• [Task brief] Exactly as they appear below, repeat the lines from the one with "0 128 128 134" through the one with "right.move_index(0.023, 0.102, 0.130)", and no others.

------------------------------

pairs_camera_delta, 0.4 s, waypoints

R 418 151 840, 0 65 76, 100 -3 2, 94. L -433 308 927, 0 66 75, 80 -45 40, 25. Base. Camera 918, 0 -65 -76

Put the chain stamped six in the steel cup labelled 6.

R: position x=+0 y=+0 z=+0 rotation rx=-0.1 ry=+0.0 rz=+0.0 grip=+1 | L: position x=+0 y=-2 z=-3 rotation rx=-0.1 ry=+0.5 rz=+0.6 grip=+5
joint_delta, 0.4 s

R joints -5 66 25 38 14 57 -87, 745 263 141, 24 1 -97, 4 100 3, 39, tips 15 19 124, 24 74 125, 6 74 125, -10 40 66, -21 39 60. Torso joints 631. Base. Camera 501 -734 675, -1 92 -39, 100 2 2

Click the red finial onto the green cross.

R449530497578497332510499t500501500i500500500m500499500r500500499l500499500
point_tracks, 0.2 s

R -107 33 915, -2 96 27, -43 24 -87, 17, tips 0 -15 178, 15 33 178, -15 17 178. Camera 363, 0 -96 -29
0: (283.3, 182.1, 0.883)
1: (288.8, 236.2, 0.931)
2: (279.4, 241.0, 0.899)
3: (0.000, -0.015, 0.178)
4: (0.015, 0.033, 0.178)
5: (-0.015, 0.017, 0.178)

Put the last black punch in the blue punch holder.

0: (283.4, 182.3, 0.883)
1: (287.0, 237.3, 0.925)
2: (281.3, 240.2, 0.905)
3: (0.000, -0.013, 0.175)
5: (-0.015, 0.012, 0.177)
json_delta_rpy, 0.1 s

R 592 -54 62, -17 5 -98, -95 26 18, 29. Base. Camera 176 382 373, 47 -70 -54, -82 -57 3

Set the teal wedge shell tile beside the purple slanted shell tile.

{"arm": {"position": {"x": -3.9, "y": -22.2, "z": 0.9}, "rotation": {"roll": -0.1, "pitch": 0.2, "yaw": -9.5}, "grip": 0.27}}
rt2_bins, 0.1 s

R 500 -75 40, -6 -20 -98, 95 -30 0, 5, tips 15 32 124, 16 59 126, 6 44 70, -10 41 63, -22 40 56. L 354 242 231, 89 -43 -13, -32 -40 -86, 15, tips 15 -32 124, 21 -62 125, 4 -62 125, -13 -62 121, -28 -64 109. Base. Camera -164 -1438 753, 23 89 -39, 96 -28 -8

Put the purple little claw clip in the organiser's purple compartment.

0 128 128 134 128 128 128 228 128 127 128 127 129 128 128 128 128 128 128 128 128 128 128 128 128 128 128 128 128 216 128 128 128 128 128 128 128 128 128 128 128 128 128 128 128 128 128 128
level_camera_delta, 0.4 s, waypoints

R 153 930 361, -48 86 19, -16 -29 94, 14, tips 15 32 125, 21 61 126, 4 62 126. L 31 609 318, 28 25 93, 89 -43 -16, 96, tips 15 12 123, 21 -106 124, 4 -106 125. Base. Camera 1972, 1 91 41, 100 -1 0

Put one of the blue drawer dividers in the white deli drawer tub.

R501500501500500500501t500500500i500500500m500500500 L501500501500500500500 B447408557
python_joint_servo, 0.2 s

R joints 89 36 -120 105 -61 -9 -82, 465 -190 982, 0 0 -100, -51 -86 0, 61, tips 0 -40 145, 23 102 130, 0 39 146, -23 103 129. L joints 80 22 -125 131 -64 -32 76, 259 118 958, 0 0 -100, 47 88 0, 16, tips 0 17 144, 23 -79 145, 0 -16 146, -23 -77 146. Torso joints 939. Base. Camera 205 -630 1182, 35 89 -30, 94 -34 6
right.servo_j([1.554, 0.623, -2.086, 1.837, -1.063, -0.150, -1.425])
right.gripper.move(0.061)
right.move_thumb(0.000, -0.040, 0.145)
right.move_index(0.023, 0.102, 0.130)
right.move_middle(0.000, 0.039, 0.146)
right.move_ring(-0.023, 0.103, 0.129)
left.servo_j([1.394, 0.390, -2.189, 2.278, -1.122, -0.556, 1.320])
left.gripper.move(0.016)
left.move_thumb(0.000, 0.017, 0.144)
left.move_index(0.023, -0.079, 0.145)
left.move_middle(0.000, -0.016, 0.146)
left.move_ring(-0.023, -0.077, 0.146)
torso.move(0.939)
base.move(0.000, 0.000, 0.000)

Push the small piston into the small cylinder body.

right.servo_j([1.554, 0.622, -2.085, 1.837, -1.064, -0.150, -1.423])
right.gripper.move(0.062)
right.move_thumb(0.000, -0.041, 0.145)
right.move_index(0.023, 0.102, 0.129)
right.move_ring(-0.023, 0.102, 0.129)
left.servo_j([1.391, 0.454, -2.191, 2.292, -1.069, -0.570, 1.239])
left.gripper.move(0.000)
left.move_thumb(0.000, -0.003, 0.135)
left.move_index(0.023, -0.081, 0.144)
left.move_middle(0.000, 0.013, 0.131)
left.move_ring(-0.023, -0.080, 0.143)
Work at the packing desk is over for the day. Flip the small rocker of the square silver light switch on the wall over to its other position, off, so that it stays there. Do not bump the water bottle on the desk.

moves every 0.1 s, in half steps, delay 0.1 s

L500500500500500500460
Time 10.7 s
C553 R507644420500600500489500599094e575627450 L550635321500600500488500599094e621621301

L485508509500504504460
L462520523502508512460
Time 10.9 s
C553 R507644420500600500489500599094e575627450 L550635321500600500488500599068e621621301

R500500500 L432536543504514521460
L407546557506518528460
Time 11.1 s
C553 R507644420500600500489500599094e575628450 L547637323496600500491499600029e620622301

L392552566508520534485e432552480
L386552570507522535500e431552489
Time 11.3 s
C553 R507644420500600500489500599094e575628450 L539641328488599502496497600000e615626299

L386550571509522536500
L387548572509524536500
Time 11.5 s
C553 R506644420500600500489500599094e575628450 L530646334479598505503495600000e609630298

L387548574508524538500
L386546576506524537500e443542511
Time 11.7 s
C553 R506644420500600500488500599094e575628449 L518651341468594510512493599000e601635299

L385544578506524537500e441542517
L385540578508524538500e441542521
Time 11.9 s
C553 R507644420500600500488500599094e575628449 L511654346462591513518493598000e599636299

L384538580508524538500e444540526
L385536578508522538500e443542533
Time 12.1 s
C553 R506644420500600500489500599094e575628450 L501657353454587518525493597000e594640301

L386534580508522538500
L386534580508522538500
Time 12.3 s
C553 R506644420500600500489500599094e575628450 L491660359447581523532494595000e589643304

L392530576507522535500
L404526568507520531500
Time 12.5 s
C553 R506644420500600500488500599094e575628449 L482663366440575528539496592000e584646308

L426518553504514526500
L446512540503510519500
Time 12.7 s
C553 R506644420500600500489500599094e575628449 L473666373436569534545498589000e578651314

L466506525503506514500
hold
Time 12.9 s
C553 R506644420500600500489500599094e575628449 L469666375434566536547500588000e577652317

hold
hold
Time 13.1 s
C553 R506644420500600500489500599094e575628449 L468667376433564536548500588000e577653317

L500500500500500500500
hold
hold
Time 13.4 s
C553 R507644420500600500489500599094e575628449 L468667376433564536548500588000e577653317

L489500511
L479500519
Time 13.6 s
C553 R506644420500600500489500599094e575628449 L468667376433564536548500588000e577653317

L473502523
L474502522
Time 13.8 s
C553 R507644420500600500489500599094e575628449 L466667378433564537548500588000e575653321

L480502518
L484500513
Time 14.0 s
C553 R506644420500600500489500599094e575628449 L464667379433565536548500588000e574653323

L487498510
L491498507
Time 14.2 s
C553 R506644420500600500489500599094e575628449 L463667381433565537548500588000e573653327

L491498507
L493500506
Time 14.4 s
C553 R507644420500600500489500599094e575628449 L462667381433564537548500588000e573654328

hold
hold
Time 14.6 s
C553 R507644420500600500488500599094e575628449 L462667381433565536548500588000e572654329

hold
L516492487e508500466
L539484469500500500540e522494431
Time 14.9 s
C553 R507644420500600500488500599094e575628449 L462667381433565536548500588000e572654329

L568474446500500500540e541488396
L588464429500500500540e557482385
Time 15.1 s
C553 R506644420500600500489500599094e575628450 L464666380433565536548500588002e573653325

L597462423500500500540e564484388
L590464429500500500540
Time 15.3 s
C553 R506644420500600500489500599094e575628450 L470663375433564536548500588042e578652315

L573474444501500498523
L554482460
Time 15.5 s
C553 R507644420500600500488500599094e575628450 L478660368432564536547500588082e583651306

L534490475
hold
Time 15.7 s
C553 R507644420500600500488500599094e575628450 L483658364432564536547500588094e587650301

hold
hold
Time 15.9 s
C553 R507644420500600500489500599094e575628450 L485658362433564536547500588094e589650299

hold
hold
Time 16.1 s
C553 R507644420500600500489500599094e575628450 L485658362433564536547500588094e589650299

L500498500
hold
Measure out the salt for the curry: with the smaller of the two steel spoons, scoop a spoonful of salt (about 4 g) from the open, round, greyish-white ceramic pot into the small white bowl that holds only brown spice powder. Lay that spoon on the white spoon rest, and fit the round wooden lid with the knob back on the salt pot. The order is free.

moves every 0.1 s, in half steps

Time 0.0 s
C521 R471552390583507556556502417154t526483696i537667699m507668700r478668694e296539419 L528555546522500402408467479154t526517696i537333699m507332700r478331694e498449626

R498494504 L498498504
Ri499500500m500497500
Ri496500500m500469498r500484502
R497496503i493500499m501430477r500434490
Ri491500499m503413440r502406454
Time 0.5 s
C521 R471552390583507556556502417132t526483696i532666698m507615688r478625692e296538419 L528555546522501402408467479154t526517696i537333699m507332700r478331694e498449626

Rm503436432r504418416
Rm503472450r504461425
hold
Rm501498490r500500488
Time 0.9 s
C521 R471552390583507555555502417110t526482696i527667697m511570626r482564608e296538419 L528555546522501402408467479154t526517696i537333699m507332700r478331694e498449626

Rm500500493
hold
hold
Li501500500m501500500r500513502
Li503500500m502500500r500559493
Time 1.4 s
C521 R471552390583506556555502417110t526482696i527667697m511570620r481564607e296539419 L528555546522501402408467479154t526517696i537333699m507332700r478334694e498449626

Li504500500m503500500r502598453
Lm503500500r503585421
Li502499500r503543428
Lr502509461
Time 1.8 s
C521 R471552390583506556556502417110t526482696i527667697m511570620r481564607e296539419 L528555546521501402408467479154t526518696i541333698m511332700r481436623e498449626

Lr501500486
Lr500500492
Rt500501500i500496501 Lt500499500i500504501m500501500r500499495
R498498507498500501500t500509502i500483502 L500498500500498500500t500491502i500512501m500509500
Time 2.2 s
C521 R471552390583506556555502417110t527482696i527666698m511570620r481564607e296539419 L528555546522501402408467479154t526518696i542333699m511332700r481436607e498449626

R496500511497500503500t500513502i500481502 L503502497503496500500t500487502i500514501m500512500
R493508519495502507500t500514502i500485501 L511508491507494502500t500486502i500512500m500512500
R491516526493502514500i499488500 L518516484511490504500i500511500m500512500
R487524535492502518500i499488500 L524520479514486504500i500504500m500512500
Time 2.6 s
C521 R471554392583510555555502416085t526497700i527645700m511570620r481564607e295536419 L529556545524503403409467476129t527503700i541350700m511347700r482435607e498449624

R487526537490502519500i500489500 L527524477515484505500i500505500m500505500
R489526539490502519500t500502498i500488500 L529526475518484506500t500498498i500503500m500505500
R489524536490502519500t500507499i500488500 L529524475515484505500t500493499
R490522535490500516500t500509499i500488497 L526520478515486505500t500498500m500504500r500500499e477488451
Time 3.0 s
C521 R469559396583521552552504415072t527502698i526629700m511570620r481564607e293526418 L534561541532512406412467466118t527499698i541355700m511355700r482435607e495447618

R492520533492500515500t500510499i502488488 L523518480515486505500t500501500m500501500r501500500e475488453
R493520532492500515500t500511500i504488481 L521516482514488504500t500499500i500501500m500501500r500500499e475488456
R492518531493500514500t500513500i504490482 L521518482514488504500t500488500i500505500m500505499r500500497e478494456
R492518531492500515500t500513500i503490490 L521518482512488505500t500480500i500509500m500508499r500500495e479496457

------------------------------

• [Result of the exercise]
0 128 128 134 128 128 128 228 128 127 128 127 129 128 128 128 128 128 128 128 128 128 128 128 128 128 128 128 128 216 128 128 128 128 128 128 128 128 128 128 128 128 128 128 128 128 128 128
level_camera_delta, 0.4 s, waypoints

R 153 930 361, -48 86 19, -16 -29 94, 14, tips 15 32 125, 21 61 126, 4 62 126. L 31 609 318, 28 25 93, 89 -43 -16, 96, tips 15 12 123, 21 -106 124, 4 -106 125. Base. Camera 1972, 1 91 41, 100 -1 0

Put one of the blue drawer dividers in the white deli drawer tub.

R501500501500500500501t500500500i500500500m500500500 L501500501500500500500 B447408557
python_joint_servo, 0.2 s

R joints 89 36 -120 105 -61 -9 -82, 465 -190 982, 0 0 -100, -51 -86 0, 61, tips 0 -40 145, 23 102 130, 0 39 146, -23 103 129. L joints 80 22 -125 131 -64 -32 76, 259 118 958, 0 0 -100, 47 88 0, 16, tips 0 17 144, 23 -79 145, 0 -16 146, -23 -77 146. Torso joints 939. Base. Camera 205 -630 1182, 35 89 -30, 94 -34 6
right.servo_j([1.554, 0.623, -2.086, 1.837, -1.063, -0.150, -1.425])
right.gripper.move(0.061)
right.move_thumb(0.000, -0.040, 0.145)
right.move_index(0.023, 0.102, 0.130)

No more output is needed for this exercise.